The Naked Reality of Games

March 19th, 2010

This should be considered a continuation of my last post, although it may end up taking a bit of a different route than I first had in mind. The goal, however, is to still to get to the bottom of the RPG genre, to see what really defines it and what it has that draws people in. I’ll consider this question in light of several recent RPGs (or at least RPG hybrids) that I haven’t fully managed to get into despite high expectations.

I’ll start with Borderlands, which I rented a few weeks ago and played pretty extensively with my brother. I also tried it online briefly without much success. Player levels in the game I joined varied widely and there didn’t seem to be much coordination, with the two higher level characters blowing through everything pretty much on their own. The game is definitely at its best when played in co-op with friends who are all at about the same level. A few times either me or my brother would race ahead a little bit in single player, and then later we’d have to play a bit of catch up to even out our characters again. Not necessarily ideal, but definitely enjoyable.

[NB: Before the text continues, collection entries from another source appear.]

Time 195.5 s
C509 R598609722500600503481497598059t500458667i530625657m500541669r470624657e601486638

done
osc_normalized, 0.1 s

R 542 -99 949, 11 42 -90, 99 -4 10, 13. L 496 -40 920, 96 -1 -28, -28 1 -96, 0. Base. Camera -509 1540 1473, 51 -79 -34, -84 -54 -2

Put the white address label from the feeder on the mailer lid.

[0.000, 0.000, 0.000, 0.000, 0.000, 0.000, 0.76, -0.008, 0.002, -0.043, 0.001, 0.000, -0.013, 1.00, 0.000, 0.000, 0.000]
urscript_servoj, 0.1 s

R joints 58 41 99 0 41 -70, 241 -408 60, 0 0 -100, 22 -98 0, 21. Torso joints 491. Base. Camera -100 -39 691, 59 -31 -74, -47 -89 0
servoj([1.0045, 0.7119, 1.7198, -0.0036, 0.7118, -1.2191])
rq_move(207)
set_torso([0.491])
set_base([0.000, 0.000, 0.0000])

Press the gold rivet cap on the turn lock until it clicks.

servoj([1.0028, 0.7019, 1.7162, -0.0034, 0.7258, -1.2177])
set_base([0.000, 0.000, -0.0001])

To put things simply, Borderlands is basically Diablo with shooter mechanics. The story is similarly weak, the shooting feels a lot like hacking and slashing, and likewise there are endles piles of magic items to collect. I call them magic because more often than not their effects seem arbitrary and inexplicable. Now how does regenerating ammo work exactly? A small munitions factory in your pocket perhaps? Or maybe a teleportation device that steals ammo from some warehouse? Irrelevant, right? It’s just a gameplay mechanic, you might say. Just another way of more conveniently replenishing a number. And to an extent I can accept that. I can still enjoy Borderlands for the mindless, shooty, bloody grinding that it is. But I would nonetheless argue that Borderlands is filled with arbitrary number-whoring that threaten to tear open the one great lie of video gaming: that we are actually doing something interesting in some other place, instead of pressing buttons merely to change meaningless numbers. I feel this illusion breaking down when I have to empty five clips of ammo into the center of some guy’s face before he falls down. It breaks further when I can shoot another guy that looks the same, and bring him down with just one shot. In those moments I am no longer on a distant planet, laying waste to a horde of sado-masochistic raiders, but merely reducing a property called ‘hitPoints’ on a virtual object called ‘enemy.’ What is it that I get for reducing all these numbers to zero? Watching the numbers of my character increase? So that I can go to a slightly different place and instead shoot enemies with somewhat higher hitPoint numbers?

Still, raw numbers do have some strange attraction to them, even when they don’t serve as a particularly logical representation of anything. With enough variation in gameplay actions and graphics, it is possible to just enjoy the challenge, appreciate the visual spectacle, and long for those precious numbers to change for the better.

There is another mechanic that in my mind makes the numbers more palatable, and is something that Borderlands lacks in. This, quite simply, is choice. There is some of this in Borderlands, like which class to pick and what weapon to use. But of character customization there is little. There is no visual customization (aside from color), only one active skill to use per class, and stat bonus skills that are often obvious picks. Statwise there is much more control here than in most RPG hybrids (like Fallout 3 and ME2) but it still feels like something’s missing.